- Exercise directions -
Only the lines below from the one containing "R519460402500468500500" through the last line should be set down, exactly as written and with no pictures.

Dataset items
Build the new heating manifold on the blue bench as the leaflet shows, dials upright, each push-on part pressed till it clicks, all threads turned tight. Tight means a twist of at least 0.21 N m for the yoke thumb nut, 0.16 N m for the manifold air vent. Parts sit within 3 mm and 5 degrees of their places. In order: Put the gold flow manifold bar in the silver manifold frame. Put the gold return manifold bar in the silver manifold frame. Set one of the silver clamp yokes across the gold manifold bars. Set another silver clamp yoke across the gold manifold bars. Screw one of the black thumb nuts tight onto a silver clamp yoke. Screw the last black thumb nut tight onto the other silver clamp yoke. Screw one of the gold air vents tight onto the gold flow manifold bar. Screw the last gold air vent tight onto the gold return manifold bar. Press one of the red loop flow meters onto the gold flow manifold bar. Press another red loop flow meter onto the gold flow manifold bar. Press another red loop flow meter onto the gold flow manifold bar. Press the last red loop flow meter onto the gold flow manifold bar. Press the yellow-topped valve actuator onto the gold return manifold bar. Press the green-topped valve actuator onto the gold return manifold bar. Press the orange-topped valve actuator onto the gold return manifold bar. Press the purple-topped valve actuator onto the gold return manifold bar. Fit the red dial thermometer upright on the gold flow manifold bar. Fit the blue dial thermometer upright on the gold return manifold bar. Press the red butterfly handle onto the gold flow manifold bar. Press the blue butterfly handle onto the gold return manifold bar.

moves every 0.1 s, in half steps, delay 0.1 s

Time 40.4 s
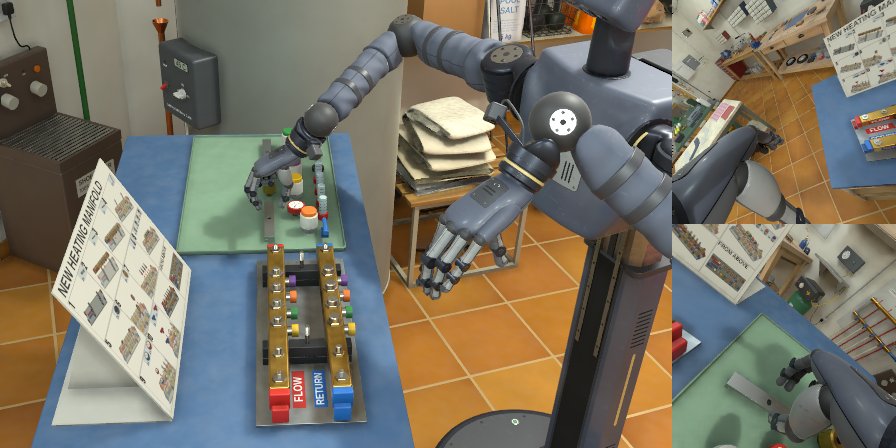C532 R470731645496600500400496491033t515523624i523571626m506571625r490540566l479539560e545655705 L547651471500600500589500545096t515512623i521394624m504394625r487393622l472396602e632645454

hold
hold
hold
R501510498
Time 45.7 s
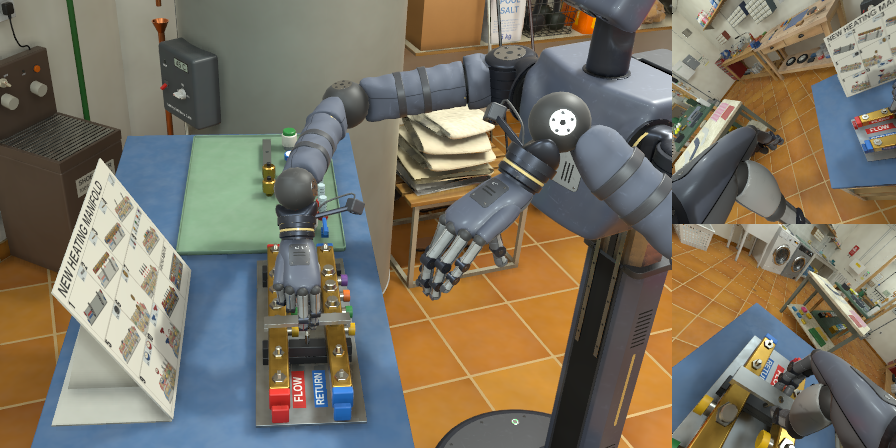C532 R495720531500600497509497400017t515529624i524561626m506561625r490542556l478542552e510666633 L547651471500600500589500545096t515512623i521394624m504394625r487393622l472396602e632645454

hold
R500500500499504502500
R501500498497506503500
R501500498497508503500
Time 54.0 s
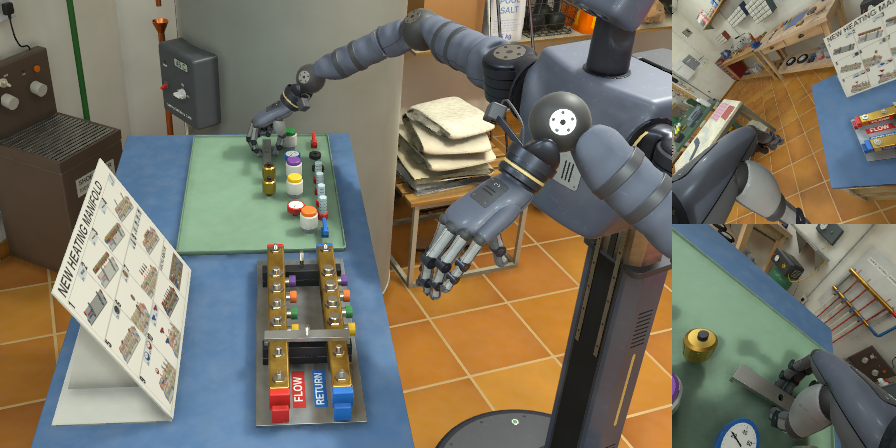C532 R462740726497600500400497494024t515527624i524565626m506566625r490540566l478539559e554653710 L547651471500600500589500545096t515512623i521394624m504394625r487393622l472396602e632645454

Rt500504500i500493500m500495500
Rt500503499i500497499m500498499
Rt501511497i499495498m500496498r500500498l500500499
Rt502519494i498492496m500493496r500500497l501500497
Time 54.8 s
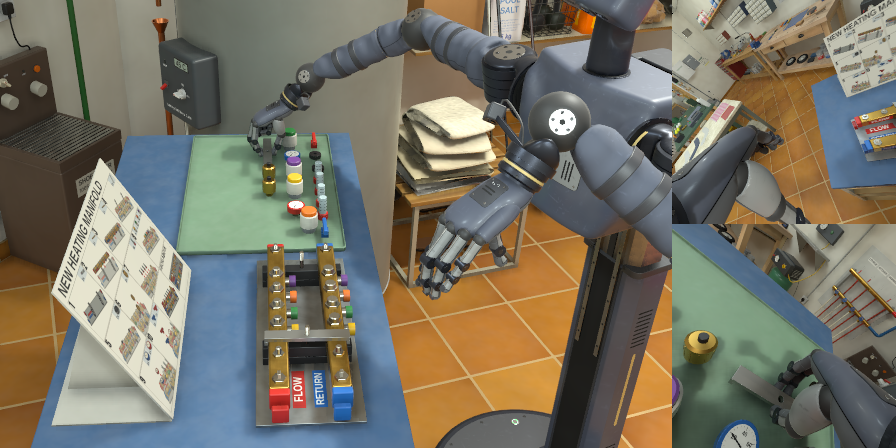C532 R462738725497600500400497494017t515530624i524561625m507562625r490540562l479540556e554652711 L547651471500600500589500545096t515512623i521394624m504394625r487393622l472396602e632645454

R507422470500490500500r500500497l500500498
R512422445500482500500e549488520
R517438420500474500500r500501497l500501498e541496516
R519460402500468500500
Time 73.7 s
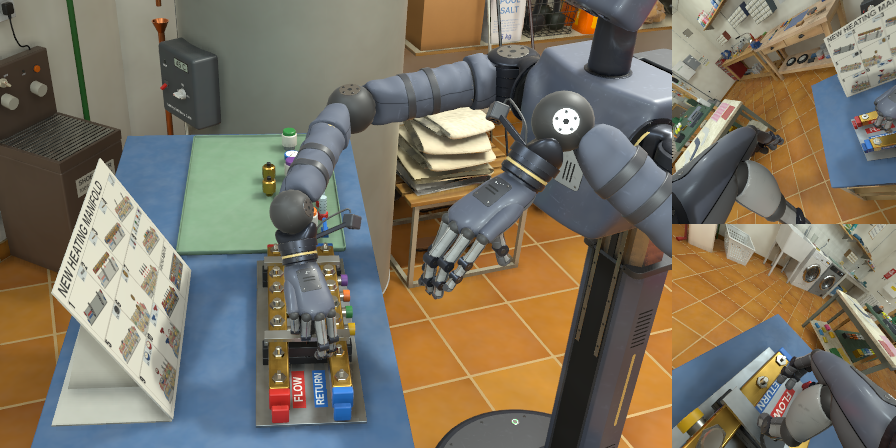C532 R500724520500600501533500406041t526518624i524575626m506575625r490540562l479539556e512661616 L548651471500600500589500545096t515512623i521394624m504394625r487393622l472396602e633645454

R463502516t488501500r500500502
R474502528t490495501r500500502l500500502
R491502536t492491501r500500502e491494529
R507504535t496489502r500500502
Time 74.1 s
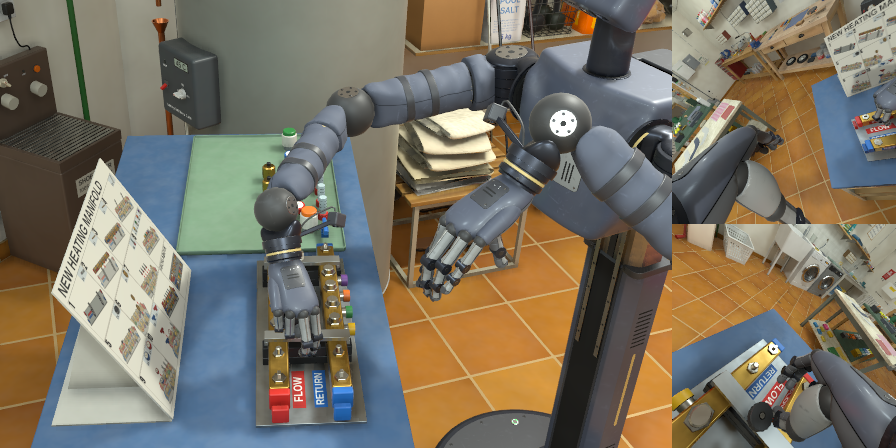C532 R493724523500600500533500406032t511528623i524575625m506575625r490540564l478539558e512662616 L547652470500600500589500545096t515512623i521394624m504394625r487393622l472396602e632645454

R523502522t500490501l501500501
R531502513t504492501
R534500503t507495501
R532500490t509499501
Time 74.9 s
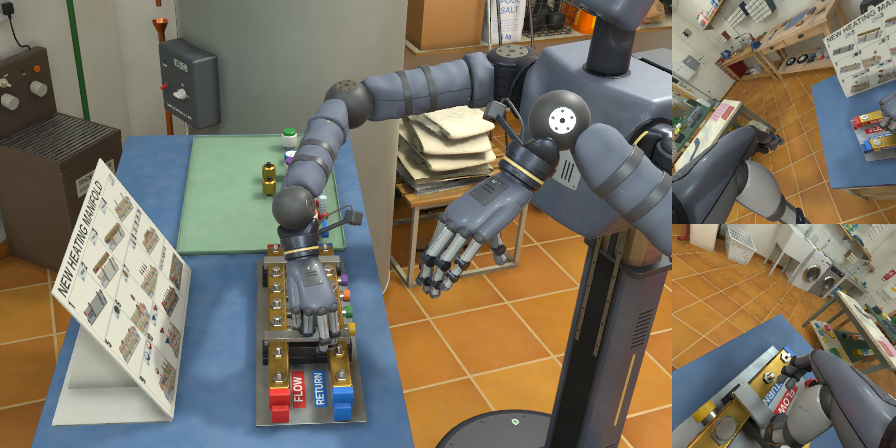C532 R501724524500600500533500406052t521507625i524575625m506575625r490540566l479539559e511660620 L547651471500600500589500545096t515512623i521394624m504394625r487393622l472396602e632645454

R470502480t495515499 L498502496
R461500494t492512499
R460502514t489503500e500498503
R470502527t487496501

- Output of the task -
R519460402500468500500
Time 73.7 s
C532 R500724520500600501533500406041t526518624i524575626m506575625r490540562l479539556e512661616 L548651471500600500589500545096t515512623i521394624m504394625r487393622l472396602e633645454

R463502516t488501500r500500502
R474502528t490495501r500500502l500500502
R491502536t492491501r500500502e491494529
R507504535t496489502r500500502
Time 74.1 s
C532 R493724523500600500533500406032t511528623i524575625m506575625r490540564l478539558e512662616 L547652470500600500589500545096t515512623i521394624m504394625r487393622l472396602e632645454

R523502522t500490501l501500501
R531502513t504492501
R534500503t507495501
R532500490t509499501
Time 74.9 s
C532 R501724524500600500533500406052t521507625i524575625m506575625r490540566l479539559e511660620 L547651471500600500589500545096t515512623i521394624m504394625r487393622l472396602e632645454

R470502480t495515499 L498502496
R461500494t492512499
R460502514t489503500e500498503
R470502527t487496501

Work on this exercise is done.